Our epic poets in their offspring tomes
Had muse interpreters to serve and guide
But we move like a legion of lost gnomes

As mad Macbeth sits nursing wounded pride
And Birnam's trees converge on Dunsinane
The witches' prophecies no longer hide

Their glaring flaws once seemingly inane;
Those honest trifles with which trust was won
Betray in deepest consequence germane.

We feel ourselves again by us undone,
By our own fearful blindness held in pawn.
Not long ago we watched this setting sun

Through windows over which some shade was drawn,
And in the twilight's gloom we saw the dawn.

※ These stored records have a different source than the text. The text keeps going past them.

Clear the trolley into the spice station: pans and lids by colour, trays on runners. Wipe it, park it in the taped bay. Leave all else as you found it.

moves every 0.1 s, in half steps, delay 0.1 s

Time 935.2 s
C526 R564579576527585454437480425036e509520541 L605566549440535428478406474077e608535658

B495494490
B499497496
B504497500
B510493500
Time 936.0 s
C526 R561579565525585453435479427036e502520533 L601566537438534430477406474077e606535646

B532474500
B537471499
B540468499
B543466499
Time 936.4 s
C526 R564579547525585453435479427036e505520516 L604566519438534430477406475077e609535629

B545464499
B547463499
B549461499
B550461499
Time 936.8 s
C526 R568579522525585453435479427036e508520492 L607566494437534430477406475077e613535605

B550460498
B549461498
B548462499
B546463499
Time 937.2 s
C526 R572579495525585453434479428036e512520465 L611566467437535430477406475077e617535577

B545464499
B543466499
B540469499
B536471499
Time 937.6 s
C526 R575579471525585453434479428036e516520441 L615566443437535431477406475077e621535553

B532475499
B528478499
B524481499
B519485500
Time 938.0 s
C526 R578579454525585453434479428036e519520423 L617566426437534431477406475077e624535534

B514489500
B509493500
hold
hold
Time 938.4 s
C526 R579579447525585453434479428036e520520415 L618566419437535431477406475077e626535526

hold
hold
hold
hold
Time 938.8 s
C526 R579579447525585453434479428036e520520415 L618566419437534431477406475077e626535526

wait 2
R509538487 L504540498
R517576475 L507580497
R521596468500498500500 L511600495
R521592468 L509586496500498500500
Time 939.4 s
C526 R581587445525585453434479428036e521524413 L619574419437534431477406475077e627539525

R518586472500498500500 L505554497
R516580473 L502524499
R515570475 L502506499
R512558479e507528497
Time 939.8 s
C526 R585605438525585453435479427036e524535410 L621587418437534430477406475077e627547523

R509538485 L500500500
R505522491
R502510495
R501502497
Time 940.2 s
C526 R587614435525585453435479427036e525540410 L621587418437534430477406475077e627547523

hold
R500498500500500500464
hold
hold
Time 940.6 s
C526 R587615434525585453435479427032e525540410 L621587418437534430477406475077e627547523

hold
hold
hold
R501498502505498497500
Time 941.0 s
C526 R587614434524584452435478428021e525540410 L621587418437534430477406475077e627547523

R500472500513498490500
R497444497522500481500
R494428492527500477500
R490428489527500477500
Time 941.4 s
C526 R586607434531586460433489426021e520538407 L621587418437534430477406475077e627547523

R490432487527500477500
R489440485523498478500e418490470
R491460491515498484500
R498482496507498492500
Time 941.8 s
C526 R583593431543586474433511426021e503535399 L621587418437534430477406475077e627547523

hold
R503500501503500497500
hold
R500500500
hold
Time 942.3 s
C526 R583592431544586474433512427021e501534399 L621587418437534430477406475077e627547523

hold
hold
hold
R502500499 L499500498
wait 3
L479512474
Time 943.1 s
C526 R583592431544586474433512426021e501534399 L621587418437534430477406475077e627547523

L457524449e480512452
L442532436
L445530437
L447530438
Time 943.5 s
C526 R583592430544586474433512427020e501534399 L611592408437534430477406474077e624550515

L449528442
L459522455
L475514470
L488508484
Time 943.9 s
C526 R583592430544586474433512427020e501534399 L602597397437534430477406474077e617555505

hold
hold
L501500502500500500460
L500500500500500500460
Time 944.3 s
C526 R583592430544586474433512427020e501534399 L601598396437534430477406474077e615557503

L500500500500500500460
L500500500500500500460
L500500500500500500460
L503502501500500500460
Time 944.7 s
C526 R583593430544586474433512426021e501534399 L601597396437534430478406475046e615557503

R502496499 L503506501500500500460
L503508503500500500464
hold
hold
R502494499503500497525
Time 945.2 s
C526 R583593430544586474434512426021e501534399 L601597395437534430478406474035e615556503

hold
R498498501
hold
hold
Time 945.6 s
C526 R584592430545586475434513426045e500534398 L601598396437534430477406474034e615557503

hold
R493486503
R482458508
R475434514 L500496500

Yet long night's tunnel lay ahead for years
With no light at the end as often spied
By those who spoke of hope but offered tears

To cover for the fact that they had lied
And squandered blood and billions on a bet
That they could "win" some thing unspecified

Their ever-promised victory: "Not yet!"
"These things take time," they say, to stall for more;
Perhaps until some greater fool unmet

Arrives upon the tilted trading floor
And bids up prices further on a loan
So they can sidle sideways out the door

With cash in hand for selling off a moan
That leaves the kids indebted to a groan

We know this song; we've heard its tune before
The lying lyrics so familiar are
A rapping rhythm rotten to the core;

A withered wish upon a falling star;
A dim demented dirge of deathly porn;
A sordid saga for a glib guitar

That steals the future long before it's born;
That grabs at now before some later comes;
That shakes its moneymaking pot unshorn

Of any pretext but to beat the drums;
Inciting riots in the angry mobs
Who steam and seethe in sorrow's shameless slums;

A schizophrenic migraine scream that throbs
To swamp the sound of softly sighing sobs

So now we know the drill and feel the heat,
As spitted we revolve upon the grill
We hurry-up-and-wait like so much meat

Until we’re ordered once again to kill
Professionals, of course, we seldom gloat
We do it for the paycheck, not the thrill

We're paid to down the plane and sink the boat
To amateurs at home we leave the fun
Of grabbing one another by the throat;

To squabble over loot that we have won
For them, not us, to tally up the "wins"
Accruing from the barrel of a gun,

While we must mourn our stretching line that thins:
A metric of our payment for their sins

"The time has come," the Walrus said, "to talk
Of cabbages and kings and sealing wax;"
Before the oysters have the time to balk

And lapse into a state of mind too lax:
Some time to think of that old hoary saw
A recipe encoded in a fax

That says they taste the best when served up raw,
"All hot and bleeding," needing only bread
And vinegar and pepper in the craw,

To go with all the butter thickly spread
To see that nothing sticks while going down;
A deal digesting us, the duped and dead;

A joke to bring a toast to their renown;
The ones who bathe in booty seldom drown.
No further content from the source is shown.